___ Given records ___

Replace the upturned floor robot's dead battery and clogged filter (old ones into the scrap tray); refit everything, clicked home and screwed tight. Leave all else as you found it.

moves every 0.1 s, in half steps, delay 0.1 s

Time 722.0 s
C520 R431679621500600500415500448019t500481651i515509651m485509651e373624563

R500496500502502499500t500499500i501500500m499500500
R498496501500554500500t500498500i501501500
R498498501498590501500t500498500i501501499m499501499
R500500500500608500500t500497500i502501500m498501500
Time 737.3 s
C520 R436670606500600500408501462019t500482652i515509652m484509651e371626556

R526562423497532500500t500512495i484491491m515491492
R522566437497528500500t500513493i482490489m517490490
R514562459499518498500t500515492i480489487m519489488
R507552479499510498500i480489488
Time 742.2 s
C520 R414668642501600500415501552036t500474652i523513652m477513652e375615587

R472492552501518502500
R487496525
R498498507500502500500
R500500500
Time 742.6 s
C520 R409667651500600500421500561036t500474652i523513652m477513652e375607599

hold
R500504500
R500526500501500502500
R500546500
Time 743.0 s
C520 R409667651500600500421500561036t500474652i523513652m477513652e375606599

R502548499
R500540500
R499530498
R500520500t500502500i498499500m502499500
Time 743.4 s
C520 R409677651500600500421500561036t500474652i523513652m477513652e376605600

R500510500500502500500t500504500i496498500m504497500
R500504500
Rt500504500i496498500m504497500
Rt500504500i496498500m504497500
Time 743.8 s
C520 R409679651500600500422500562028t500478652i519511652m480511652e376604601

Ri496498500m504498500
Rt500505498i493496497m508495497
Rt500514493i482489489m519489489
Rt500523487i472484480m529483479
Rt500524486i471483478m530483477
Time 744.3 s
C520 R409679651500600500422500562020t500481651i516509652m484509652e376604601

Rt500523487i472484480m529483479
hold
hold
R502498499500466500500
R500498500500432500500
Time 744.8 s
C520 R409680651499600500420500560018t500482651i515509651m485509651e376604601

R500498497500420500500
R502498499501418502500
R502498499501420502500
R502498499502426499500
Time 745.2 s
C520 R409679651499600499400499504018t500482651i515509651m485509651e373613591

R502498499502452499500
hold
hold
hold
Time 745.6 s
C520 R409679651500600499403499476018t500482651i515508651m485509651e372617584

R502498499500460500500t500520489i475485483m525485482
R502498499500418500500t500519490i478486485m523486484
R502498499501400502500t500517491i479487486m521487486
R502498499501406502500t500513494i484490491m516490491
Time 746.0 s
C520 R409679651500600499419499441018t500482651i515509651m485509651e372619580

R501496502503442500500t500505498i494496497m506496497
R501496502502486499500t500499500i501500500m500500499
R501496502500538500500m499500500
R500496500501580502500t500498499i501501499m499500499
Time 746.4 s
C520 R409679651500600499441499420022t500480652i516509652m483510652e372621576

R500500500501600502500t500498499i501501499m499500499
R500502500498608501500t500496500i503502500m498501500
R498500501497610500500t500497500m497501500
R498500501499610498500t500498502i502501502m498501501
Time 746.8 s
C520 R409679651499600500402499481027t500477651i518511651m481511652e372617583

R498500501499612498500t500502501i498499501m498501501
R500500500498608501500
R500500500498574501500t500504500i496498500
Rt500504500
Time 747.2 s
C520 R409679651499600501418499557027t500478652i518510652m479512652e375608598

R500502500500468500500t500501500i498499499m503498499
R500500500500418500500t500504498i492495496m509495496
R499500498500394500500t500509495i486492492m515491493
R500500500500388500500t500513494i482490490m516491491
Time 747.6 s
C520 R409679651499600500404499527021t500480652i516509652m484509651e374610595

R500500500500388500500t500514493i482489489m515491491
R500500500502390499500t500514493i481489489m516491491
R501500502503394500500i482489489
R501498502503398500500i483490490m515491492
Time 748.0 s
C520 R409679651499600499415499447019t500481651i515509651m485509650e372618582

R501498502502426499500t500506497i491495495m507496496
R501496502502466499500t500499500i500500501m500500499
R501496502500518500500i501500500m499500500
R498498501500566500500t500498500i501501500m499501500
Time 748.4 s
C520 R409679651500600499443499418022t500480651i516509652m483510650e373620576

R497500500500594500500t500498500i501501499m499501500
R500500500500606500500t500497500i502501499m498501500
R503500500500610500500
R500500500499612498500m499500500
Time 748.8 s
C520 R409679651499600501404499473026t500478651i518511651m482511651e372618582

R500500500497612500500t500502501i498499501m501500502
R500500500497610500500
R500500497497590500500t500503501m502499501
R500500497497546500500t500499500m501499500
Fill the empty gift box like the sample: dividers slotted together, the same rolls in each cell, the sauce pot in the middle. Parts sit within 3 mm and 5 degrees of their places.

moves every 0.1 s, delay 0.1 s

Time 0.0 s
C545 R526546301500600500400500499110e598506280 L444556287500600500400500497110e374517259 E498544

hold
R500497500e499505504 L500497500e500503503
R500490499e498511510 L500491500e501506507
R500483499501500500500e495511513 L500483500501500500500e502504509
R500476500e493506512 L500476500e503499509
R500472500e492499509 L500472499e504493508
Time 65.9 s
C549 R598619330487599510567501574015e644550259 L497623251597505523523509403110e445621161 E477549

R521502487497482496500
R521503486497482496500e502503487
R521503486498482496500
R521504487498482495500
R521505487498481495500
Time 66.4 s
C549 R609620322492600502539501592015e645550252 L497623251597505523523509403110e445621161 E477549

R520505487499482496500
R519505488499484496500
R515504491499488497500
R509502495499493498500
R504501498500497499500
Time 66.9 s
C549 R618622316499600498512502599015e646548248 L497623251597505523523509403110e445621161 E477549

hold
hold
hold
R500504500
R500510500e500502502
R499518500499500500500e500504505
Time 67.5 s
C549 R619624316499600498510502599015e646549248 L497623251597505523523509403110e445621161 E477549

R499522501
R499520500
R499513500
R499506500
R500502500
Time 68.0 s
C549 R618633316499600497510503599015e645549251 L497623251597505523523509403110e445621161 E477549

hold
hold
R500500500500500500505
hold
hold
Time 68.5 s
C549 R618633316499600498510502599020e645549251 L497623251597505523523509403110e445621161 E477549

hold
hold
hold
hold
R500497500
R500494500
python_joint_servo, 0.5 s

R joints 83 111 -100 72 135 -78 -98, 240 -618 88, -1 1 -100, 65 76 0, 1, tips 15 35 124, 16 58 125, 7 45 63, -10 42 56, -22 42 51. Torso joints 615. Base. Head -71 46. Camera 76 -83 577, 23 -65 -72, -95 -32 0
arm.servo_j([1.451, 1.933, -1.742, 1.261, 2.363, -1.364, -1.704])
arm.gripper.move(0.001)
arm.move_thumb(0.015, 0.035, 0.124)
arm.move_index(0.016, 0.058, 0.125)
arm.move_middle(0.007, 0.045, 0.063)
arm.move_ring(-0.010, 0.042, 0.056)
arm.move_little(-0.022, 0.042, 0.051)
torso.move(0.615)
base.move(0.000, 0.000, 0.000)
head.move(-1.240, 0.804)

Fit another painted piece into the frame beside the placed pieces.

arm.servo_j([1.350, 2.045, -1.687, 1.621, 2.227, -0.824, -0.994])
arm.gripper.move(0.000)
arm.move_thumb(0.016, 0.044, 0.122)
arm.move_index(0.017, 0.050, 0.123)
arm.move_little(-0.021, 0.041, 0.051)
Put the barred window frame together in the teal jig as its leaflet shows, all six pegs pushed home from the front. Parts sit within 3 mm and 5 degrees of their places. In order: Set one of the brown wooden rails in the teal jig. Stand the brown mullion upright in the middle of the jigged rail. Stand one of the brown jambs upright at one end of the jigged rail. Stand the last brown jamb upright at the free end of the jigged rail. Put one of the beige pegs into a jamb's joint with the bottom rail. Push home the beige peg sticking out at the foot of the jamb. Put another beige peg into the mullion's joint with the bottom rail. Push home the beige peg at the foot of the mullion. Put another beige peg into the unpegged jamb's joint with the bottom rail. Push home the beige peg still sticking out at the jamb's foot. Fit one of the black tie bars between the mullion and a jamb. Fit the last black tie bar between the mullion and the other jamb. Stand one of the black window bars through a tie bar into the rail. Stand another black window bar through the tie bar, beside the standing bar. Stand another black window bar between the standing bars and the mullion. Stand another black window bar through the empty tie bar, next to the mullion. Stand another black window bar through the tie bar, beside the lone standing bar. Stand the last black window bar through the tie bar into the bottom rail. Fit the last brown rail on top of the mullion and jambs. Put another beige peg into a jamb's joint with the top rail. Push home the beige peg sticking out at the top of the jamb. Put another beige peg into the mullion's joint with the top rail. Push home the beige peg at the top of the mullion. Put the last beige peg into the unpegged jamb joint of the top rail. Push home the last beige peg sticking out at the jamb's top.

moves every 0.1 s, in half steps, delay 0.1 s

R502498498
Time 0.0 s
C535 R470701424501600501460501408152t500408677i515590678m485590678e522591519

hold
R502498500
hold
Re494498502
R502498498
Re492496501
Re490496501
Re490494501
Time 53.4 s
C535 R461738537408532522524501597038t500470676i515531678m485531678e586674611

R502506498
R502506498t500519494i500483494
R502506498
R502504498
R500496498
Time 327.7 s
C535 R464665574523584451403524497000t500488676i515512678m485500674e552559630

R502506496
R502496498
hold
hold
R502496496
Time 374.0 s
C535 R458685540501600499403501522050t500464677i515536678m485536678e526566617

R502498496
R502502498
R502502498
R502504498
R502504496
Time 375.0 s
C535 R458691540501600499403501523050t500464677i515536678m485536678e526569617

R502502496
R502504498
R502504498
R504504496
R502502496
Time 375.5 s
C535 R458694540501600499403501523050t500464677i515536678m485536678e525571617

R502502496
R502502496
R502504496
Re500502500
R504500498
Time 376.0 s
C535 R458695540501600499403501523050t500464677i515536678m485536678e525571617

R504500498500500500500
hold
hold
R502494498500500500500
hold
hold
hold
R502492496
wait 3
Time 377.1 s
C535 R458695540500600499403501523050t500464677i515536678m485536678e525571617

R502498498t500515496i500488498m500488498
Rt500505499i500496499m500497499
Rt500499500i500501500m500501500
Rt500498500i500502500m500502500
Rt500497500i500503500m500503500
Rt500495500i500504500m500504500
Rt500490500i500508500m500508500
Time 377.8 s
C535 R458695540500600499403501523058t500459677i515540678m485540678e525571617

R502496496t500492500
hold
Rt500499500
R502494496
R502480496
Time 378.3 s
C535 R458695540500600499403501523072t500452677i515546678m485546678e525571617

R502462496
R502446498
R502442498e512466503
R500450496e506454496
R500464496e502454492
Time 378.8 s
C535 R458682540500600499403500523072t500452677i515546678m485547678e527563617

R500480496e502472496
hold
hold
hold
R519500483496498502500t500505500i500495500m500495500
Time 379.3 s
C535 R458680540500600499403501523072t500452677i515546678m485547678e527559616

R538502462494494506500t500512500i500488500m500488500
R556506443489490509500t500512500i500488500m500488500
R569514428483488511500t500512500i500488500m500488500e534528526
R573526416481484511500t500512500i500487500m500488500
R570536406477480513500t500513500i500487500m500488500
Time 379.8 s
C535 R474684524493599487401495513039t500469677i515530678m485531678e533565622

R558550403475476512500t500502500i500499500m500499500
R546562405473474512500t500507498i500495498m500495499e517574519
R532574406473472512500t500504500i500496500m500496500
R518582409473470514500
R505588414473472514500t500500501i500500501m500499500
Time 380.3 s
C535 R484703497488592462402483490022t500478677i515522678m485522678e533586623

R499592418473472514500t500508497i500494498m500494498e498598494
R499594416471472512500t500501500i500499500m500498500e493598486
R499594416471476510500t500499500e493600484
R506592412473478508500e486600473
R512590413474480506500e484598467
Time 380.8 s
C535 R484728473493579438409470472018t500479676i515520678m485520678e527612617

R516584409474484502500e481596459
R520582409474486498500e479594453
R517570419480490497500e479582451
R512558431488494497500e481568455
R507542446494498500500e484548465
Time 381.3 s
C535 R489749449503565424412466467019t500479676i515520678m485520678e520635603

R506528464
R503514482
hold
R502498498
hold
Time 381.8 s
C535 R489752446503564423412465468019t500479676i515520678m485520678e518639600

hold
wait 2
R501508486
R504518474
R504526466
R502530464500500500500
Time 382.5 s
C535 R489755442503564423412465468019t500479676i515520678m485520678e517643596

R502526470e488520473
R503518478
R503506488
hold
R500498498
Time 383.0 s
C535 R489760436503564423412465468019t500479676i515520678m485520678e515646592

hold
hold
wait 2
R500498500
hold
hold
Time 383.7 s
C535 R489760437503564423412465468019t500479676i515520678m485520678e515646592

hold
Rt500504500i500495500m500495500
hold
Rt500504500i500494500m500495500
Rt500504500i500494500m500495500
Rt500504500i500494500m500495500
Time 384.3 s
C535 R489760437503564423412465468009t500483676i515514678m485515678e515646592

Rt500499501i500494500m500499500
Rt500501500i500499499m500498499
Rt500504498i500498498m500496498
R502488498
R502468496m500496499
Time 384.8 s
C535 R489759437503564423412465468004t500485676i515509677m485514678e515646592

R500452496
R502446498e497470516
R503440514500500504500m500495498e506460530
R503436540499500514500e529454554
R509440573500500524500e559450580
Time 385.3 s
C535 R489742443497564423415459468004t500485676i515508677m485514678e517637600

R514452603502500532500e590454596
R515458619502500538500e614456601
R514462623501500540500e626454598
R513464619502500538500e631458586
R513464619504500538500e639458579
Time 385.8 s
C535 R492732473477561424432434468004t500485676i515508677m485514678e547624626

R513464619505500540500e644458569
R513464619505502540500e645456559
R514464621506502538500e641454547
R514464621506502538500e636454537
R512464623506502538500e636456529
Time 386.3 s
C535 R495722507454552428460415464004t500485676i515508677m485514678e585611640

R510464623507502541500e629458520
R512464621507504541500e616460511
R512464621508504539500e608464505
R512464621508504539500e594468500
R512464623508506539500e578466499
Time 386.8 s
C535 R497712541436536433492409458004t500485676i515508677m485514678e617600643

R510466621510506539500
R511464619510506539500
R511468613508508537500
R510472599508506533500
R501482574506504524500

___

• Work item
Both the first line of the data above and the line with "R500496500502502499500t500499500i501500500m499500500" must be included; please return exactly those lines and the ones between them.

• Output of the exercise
Replace the upturned floor robot's dead battery and clogged filter (old ones into the scrap tray); refit everything, clicked home and screwed tight. Leave all else as you found it.

moves every 0.1 s, in half steps, delay 0.1 s

Time 722.0 s
C520 R431679621500600500415500448019t500481651i515509651m485509651e373624563

R500496500502502499500t500499500i501500500m499500500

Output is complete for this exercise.